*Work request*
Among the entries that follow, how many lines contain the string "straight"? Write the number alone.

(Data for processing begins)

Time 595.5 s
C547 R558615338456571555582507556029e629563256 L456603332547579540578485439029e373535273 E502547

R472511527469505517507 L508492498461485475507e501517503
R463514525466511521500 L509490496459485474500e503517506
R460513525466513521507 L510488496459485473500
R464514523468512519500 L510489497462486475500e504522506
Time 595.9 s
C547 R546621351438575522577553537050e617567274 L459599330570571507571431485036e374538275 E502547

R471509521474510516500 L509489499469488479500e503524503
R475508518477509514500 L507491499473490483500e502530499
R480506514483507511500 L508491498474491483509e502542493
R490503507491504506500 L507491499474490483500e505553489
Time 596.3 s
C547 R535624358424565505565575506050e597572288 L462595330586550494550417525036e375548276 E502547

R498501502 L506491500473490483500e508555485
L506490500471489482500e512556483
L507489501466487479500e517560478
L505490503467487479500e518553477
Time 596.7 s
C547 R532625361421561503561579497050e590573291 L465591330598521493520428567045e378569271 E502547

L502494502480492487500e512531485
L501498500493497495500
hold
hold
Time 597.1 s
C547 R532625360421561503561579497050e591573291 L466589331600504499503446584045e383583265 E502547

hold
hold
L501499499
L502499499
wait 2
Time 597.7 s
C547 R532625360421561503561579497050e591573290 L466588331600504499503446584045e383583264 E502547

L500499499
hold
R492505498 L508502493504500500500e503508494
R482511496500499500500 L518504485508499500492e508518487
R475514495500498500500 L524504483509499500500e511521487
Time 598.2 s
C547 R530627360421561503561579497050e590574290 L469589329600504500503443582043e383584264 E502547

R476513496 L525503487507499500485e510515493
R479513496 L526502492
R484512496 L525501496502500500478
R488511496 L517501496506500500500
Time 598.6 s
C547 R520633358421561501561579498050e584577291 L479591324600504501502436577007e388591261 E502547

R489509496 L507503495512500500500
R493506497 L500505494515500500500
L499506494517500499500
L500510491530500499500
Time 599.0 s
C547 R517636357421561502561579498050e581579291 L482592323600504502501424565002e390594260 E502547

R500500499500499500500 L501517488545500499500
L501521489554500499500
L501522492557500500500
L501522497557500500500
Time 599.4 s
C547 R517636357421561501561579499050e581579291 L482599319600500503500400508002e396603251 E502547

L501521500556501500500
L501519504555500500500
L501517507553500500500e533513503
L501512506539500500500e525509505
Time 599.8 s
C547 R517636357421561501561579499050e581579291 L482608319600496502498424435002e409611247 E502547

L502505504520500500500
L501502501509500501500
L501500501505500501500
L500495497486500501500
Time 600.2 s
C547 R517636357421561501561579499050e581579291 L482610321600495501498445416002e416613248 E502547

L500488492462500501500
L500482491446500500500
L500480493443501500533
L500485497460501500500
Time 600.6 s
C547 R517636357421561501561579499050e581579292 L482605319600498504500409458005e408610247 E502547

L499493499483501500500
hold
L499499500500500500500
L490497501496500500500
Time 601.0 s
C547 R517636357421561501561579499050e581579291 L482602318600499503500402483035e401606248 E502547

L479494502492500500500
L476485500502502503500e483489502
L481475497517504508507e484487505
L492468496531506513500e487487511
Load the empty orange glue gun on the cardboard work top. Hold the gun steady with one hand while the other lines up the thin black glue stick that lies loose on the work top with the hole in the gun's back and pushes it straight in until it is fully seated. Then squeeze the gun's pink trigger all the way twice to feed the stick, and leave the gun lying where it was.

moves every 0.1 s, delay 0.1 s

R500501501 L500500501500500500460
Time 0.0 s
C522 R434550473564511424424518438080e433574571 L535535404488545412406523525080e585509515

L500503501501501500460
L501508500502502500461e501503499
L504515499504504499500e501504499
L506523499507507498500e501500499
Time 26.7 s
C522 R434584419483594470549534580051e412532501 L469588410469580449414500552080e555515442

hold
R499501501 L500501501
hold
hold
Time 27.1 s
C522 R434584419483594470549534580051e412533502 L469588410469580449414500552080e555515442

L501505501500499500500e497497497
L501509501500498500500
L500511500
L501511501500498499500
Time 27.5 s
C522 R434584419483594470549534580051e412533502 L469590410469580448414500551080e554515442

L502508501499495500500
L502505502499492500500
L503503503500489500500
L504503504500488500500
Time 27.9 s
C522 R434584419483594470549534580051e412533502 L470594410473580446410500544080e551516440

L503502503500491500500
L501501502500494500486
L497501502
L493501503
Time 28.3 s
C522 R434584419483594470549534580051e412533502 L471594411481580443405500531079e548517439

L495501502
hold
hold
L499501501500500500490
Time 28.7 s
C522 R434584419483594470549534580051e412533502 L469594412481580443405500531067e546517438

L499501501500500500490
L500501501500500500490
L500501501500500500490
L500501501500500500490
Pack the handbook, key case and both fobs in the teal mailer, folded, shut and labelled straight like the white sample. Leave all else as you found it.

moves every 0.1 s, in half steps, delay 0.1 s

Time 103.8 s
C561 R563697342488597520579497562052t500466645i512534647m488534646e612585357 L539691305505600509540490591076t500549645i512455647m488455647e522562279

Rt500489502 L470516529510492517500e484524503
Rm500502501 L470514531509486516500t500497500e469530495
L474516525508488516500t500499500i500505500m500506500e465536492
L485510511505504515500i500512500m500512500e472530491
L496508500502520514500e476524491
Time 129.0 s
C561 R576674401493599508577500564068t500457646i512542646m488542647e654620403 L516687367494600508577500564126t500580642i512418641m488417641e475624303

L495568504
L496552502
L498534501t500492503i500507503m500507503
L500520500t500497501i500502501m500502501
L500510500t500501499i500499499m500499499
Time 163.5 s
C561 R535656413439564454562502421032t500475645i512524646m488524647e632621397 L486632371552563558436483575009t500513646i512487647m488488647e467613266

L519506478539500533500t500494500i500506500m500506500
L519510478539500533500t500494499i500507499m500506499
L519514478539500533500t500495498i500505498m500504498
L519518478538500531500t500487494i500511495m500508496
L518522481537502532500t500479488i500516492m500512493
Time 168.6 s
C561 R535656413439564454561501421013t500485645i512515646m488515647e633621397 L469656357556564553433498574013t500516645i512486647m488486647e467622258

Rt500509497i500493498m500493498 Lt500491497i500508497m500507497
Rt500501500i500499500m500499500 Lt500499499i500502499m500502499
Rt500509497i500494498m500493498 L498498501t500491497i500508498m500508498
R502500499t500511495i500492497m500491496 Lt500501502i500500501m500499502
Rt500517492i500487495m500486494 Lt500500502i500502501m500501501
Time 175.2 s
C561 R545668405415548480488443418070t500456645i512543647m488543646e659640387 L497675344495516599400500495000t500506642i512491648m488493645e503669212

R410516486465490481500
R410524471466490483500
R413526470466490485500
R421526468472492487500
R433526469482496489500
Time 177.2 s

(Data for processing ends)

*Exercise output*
2